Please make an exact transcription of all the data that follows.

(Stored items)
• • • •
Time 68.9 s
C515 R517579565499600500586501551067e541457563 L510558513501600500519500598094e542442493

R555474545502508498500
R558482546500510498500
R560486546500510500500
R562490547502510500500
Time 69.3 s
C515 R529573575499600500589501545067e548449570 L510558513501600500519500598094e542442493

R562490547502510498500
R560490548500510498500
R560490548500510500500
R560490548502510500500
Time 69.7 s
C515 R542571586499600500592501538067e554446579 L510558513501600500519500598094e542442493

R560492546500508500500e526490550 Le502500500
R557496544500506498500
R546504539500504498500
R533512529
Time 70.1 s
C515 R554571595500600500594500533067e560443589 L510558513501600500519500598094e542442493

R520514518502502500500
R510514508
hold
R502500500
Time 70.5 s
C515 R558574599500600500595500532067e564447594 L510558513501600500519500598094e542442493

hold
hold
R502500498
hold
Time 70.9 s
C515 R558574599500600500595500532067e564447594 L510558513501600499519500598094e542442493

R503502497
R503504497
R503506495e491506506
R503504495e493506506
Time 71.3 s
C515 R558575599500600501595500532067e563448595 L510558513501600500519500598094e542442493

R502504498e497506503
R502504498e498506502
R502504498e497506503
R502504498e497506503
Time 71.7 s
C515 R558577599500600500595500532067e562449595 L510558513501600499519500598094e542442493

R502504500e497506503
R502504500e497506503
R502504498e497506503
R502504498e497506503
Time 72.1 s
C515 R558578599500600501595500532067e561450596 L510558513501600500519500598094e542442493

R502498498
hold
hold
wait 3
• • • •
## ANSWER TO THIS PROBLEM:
Time 68.9 s
C515 R517579565499600500586501551067e541457563 L510558513501600500519500598094e542442493

R555474545502508498500
R558482546500510498500
R560486546500510500500
R562490547502510500500
Time 69.3 s
C515 R529573575499600500589501545067e548449570 L510558513501600500519500598094e542442493

R562490547502510498500
R560490548500510498500
R560490548500510500500
R560490548502510500500
Time 69.7 s
C515 R542571586499600500592501538067e554446579 L510558513501600500519500598094e542442493

R560492546500508500500e526490550 Le502500500
R557496544500506498500
R546504539500504498500
R533512529
Time 70.1 s
C515 R554571595500600500594500533067e560443589 L510558513501600500519500598094e542442493

R520514518502502500500
R510514508
hold
R502500500
Time 70.5 s
C515 R558574599500600500595500532067e564447594 L510558513501600500519500598094e542442493

hold
hold
R502500498
hold
Time 70.9 s
C515 R558574599500600500595500532067e564447594 L510558513501600499519500598094e542442493

R503502497
R503504497
R503506495e491506506
R503504495e493506506
Time 71.3 s
C515 R558575599500600501595500532067e563448595 L510558513501600500519500598094e542442493

R502504498e497506503
R502504498e498506502
R502504498e497506503
R502504498e497506503
Time 71.7 s
C515 R558577599500600500595500532067e562449595 L510558513501600499519500598094e542442493

R502504500e497506503
R502504500e497506503
R502504498e497506503
R502504498e497506503
Time 72.1 s
C515 R558578599500600501595500532067e561450596 L510558513501600500519500598094e542442493

R502498498
hold
hold
wait 3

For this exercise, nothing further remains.